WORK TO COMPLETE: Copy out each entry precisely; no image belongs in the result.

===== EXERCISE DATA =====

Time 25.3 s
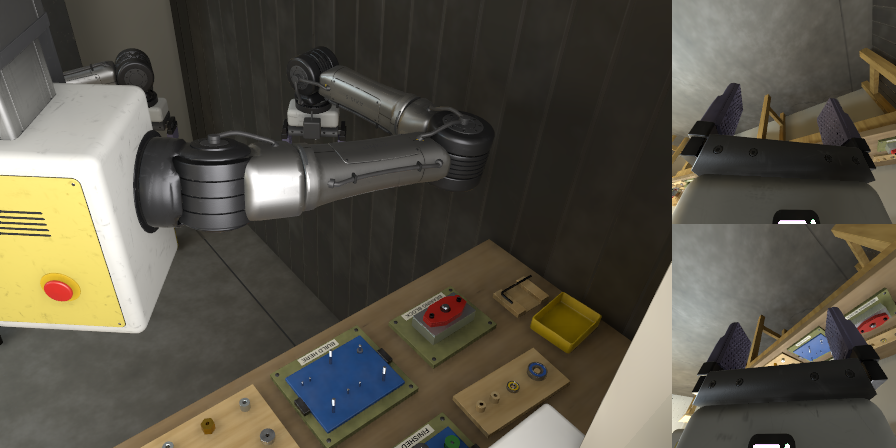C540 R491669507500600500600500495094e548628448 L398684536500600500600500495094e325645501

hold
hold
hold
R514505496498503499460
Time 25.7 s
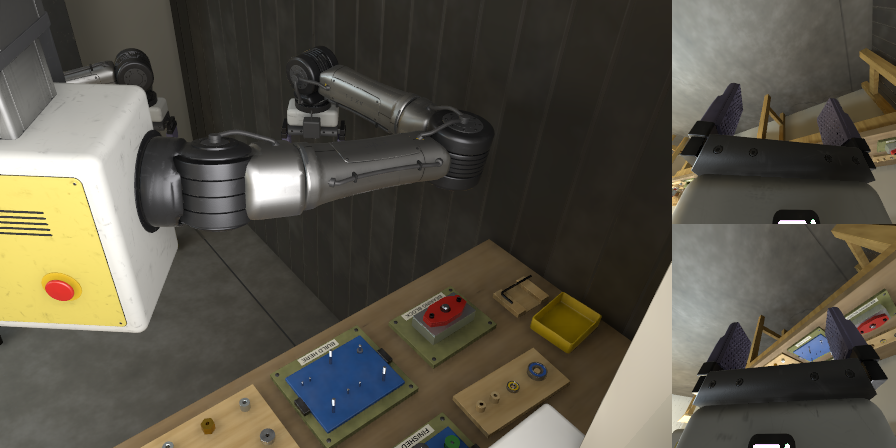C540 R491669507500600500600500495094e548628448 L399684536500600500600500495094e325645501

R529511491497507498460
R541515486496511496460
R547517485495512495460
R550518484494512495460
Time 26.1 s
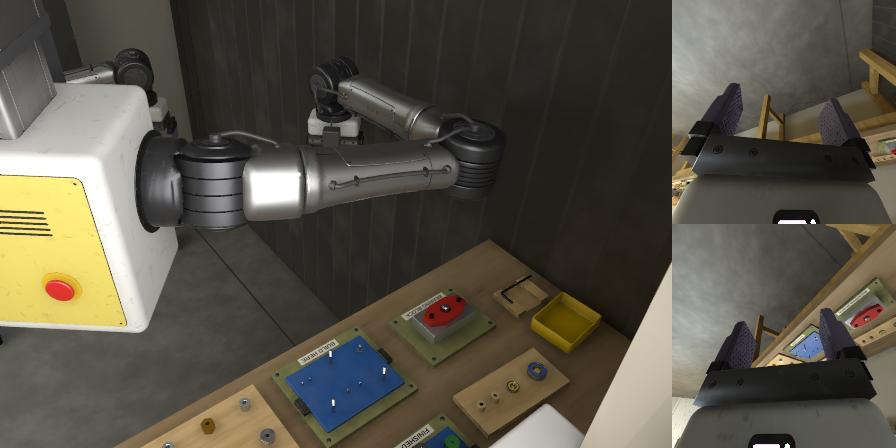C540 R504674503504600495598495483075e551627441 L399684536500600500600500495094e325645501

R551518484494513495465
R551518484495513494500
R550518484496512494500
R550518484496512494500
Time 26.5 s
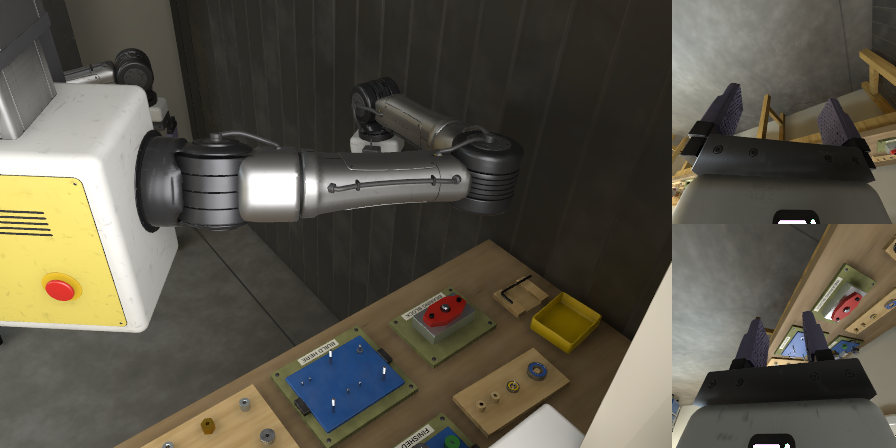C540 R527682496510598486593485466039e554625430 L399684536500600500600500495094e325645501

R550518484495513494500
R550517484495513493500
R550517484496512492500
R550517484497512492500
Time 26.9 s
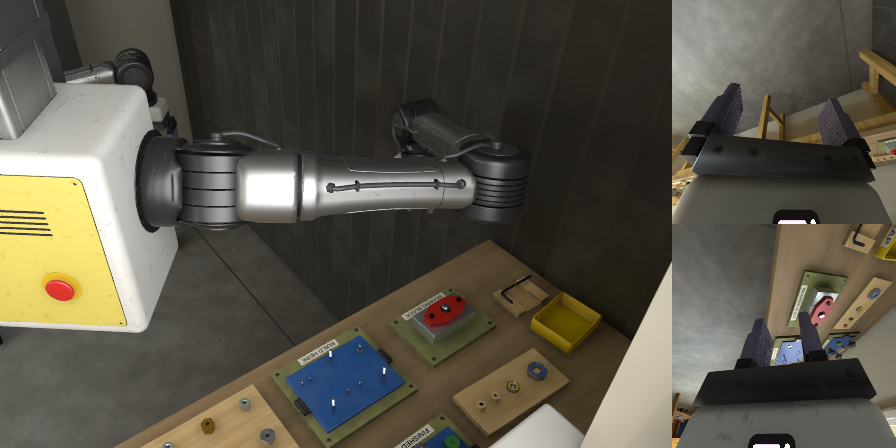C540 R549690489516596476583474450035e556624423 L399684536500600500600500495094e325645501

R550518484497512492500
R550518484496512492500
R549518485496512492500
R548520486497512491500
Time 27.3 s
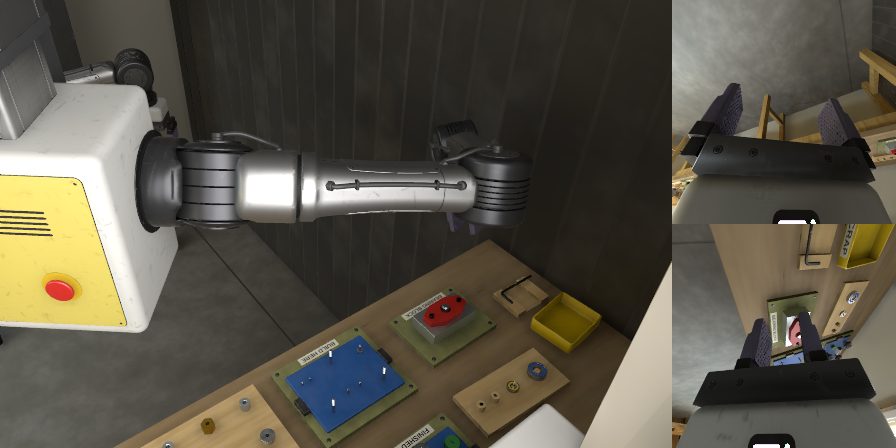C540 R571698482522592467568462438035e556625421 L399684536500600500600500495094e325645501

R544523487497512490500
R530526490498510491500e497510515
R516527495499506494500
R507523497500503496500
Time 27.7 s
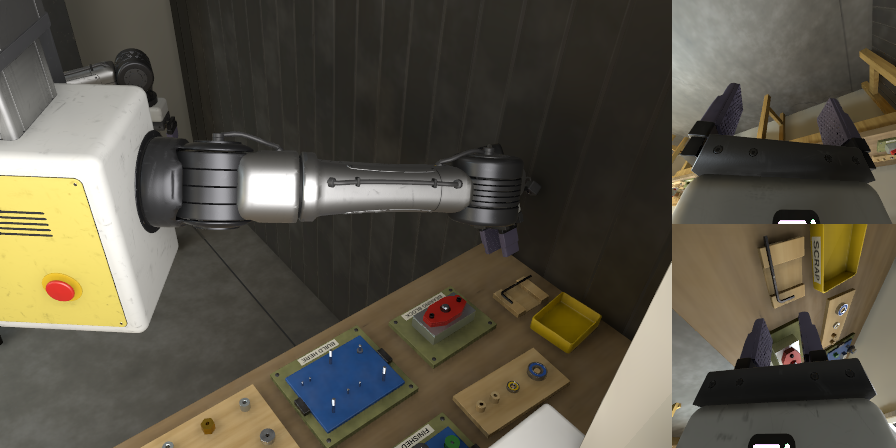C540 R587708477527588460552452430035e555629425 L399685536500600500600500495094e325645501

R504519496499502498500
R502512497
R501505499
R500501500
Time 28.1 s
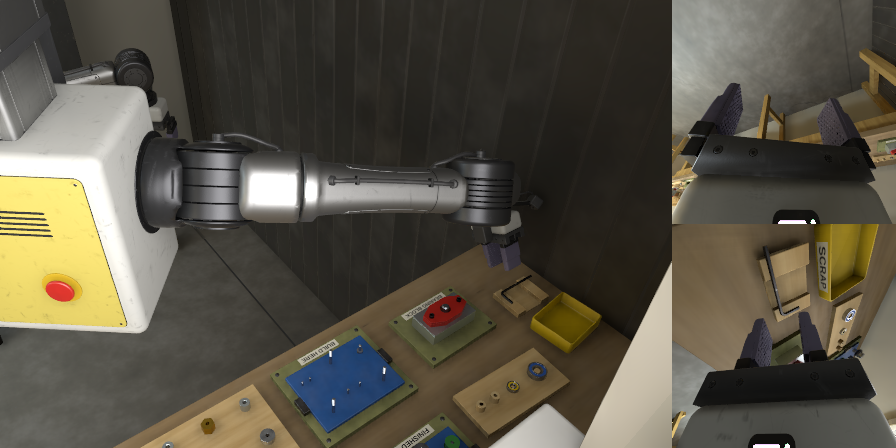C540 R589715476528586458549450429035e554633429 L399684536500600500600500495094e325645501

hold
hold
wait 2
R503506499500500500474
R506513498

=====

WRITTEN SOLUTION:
Time 25.3 s
C540 R491669507500600500600500495094e548628448 L398684536500600500600500495094e325645501

hold
hold
hold
R514505496498503499460
Time 25.7 s
C540 R491669507500600500600500495094e548628448 L399684536500600500600500495094e325645501

R529511491497507498460
R541515486496511496460
R547517485495512495460
R550518484494512495460
Time 26.1 s
C540 R504674503504600495598495483075e551627441 L399684536500600500600500495094e325645501

R551518484494513495465
R551518484495513494500
R550518484496512494500
R550518484496512494500
Time 26.5 s
C540 R527682496510598486593485466039e554625430 L399684536500600500600500495094e325645501

R550518484495513494500
R550517484495513493500
R550517484496512492500
R550517484497512492500
Time 26.9 s
C540 R549690489516596476583474450035e556624423 L399684536500600500600500495094e325645501

R550518484497512492500
R550518484496512492500
R549518485496512492500
R548520486497512491500
Time 27.3 s
C540 R571698482522592467568462438035e556625421 L399684536500600500600500495094e325645501

R544523487497512490500
R530526490498510491500e497510515
R516527495499506494500
R507523497500503496500
Time 27.7 s
C540 R587708477527588460552452430035e555629425 L399685536500600500600500495094e325645501

R504519496499502498500
R502512497
R501505499
R500501500
Time 28.1 s
C540 R589715476528586458549450429035e554633429 L399684536500600500600500495094e325645501

hold
hold
wait 2
R503506499500500500474
R506513498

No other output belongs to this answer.